Students took different approaches to prepare for the competition. Jeric Brual, who is now a graduate of New York University but was a senior film and television student while filming the show, read two books to refine his strategy for the show: The secrets of the buzzer by Fritz Holznagel, winner of the 1995 prize Peril! Tournament of Champions and Answers in the form of questions by Claire McNear, a collection of testimonies from the past Peril! competitors.
Brual said his experience while recording mirrored the stories in McNear’s book.
“It’s all true. Everyone I interacted with who works on the show was so nice and so friendly,” said Brual, who placed third in his quarterfinal match. “They made us feel welcome, at home, and made us feel like celebrities in a way. I was so honored to be there.

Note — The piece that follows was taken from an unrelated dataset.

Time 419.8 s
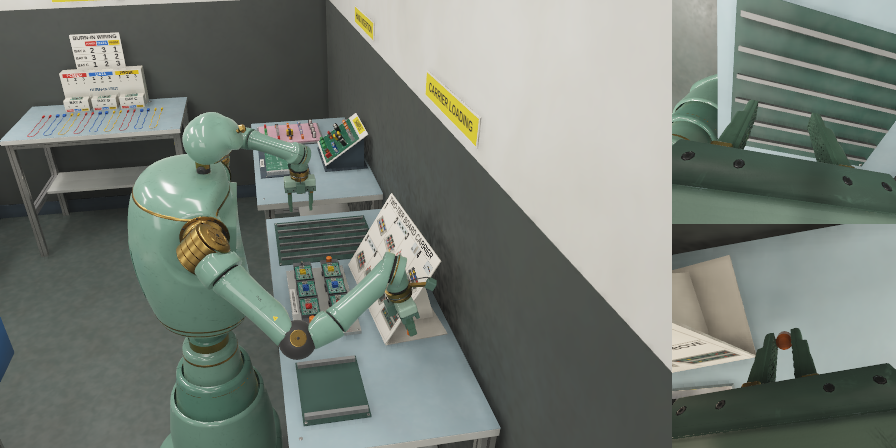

In contrast, neither Jackson nor Goslow prepared much for the match. Jackson said she trusted her knowledge and didn’t want to pile up or get confused before the game; Goslow said his life watching Peril! served as sufficient preparation.
“I thought to myself that somehow I was preparing for Peril! my whole life just learning things and watching the show,” Goslow said. “So I thought I didn’t want to stress myself out or overdo it trying to fit in and study.”
Since their episodes aired, some students have reported being recognized in public. Singh said a group of strangers approached him at a restaurant last week when he was waiting for food.
“Some people noticed me and said, ‘Hey, are you sure? Peril!?’” Singh said. “It was really fun. And it was really nice – a few of them said congratulations. It was the first time it had happened.
Downing was surprised by his newfound stardom. He has given interviews to local and university news outlets and said many more students on campus know his name now.
For tonight’s final game, Singh said, he will watch with his parents in Dallas. He agreed with Goslow’s assessment that the game was intense.
“It was nerve-wracking, considering at that point there was as much pressure as there was going to be,” Singh said. “As it was a two-game final, it was a particularly long record, but we got through it in the end.”
Goslow will attend a watch party hosted by Kennesaw State, where members of the campus community are invited to come cheer him on. Goslow said he also invites family members to the party. Regardless of the outcome, he remains grateful for the experience.
“Getting to know all the other contestants was really special, because it’s all these students who are into the same cheesy things that I was interested in,” Goslow said. “So even putting the game aside, the whole experience itself was amazing.”